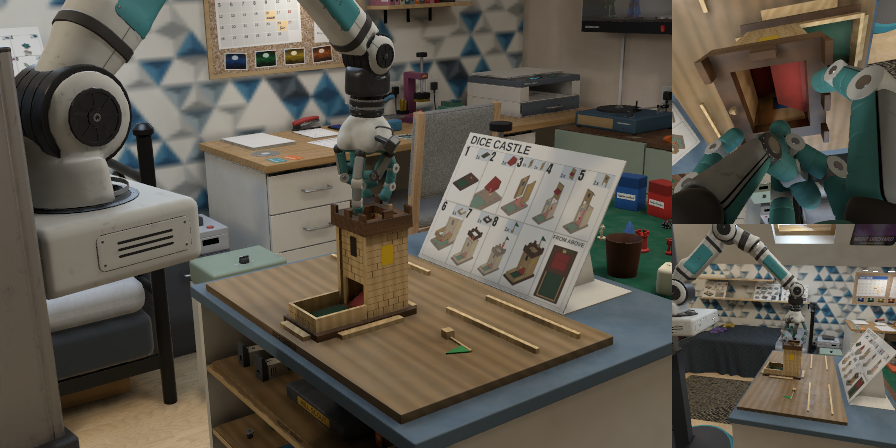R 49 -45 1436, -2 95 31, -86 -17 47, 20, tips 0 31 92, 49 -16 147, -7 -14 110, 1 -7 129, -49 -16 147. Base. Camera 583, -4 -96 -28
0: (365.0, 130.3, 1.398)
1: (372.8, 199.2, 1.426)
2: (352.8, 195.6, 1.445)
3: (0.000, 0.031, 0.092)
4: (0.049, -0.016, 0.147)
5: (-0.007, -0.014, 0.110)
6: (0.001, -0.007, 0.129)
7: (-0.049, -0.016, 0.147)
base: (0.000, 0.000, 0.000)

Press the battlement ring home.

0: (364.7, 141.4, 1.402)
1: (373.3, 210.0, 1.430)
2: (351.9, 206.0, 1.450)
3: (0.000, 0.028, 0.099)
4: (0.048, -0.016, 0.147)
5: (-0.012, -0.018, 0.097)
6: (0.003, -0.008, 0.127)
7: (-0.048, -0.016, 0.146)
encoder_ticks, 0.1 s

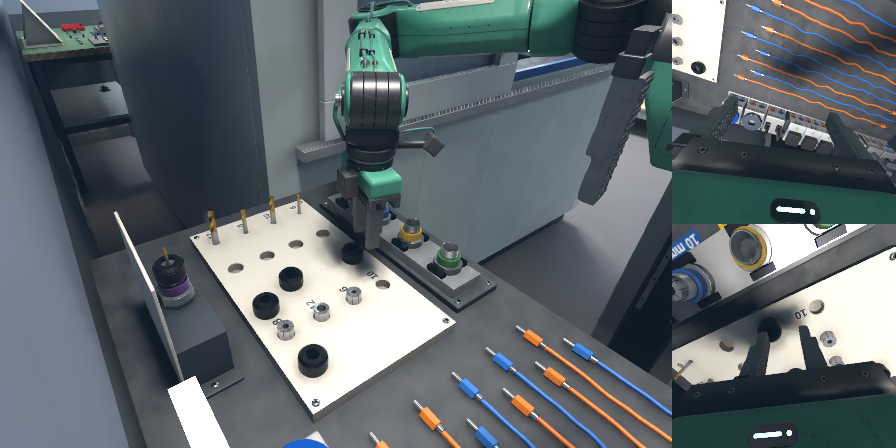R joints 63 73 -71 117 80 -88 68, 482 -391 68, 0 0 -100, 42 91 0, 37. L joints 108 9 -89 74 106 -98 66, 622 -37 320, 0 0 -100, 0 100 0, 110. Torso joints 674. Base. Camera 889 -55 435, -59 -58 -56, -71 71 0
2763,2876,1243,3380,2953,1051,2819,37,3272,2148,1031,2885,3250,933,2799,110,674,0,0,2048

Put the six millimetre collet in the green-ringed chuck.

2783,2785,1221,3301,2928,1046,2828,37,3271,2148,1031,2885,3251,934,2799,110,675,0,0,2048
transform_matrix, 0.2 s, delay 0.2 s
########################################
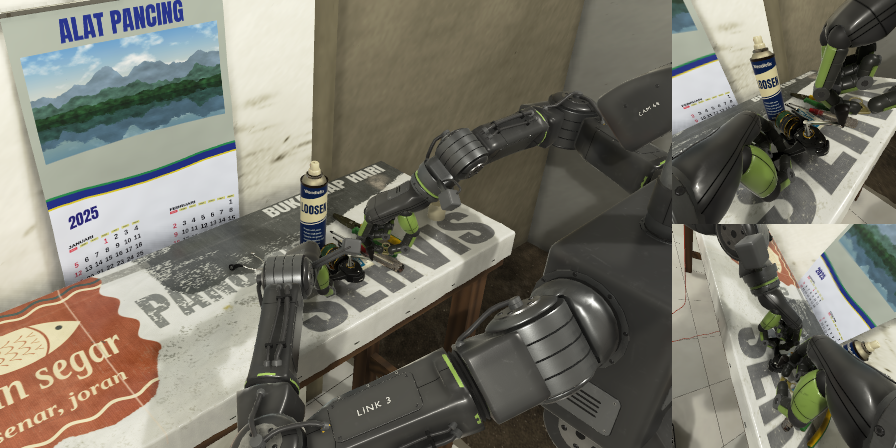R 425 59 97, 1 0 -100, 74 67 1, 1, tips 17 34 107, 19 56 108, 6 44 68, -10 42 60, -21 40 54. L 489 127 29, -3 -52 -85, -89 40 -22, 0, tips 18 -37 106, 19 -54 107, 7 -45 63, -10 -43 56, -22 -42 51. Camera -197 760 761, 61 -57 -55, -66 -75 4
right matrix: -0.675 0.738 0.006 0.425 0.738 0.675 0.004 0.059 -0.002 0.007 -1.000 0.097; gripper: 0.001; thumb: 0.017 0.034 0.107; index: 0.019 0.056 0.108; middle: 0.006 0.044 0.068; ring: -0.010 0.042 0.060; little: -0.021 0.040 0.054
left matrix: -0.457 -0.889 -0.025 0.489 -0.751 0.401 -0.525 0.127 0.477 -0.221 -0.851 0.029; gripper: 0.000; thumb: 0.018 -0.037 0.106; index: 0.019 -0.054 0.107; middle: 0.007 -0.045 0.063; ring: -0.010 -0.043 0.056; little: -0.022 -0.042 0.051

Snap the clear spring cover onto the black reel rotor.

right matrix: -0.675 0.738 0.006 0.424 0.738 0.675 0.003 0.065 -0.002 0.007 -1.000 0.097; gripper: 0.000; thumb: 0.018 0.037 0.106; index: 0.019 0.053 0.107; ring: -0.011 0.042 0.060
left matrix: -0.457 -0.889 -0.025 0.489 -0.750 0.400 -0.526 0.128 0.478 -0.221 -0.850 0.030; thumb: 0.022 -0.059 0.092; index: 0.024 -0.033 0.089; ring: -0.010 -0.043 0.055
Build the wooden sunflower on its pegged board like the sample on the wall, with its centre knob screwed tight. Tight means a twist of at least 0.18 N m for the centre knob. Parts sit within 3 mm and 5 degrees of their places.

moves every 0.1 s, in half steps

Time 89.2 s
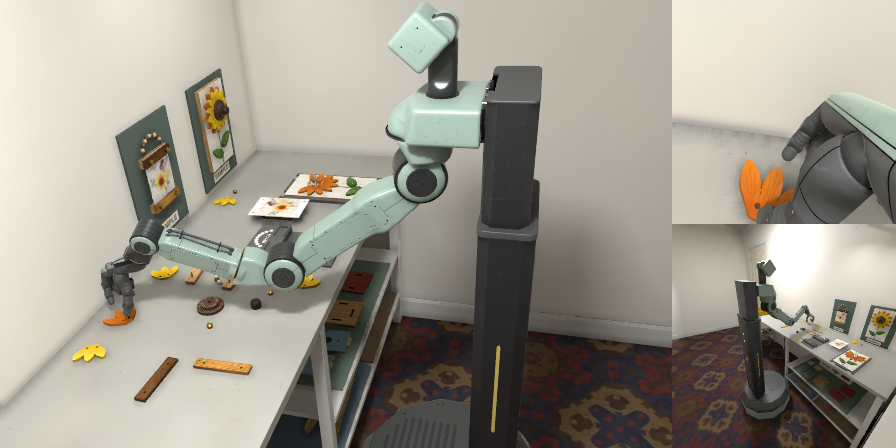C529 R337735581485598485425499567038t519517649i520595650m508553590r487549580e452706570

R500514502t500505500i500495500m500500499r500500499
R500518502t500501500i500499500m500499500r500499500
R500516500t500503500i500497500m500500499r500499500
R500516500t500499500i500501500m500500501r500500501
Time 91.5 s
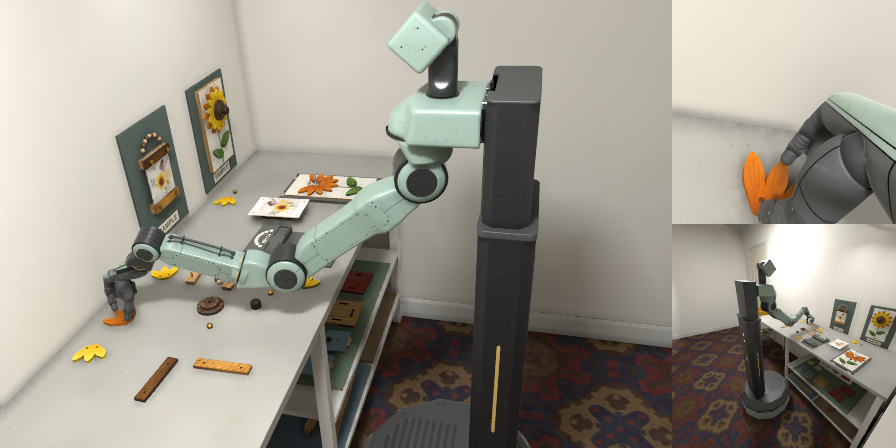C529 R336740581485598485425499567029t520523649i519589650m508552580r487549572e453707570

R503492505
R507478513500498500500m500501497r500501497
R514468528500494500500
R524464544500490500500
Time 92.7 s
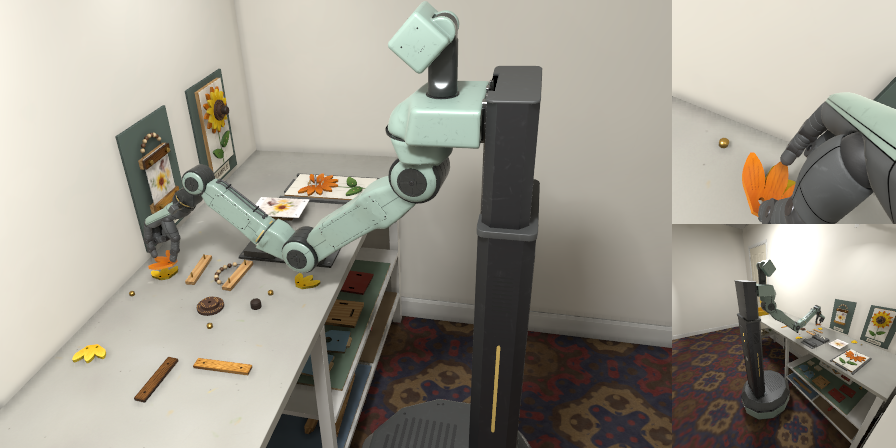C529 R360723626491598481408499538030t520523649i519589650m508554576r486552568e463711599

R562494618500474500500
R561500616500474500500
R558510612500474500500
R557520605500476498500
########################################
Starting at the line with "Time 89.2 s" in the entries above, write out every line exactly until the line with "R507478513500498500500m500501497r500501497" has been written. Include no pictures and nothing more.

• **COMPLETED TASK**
Time 89.2 s
C529 R337735581485598485425499567038t519517649i520595650m508553590r487549580e452706570

R500514502t500505500i500495500m500500499r500500499
R500518502t500501500i500499500m500499500r500499500
R500516500t500503500i500497500m500500499r500499500
R500516500t500499500i500501500m500500501r500500501
Time 91.5 s
C529 R336740581485598485425499567029t520523649i519589650m508552580r487549572e453707570

R503492505
R507478513500498500500m500501497r500501497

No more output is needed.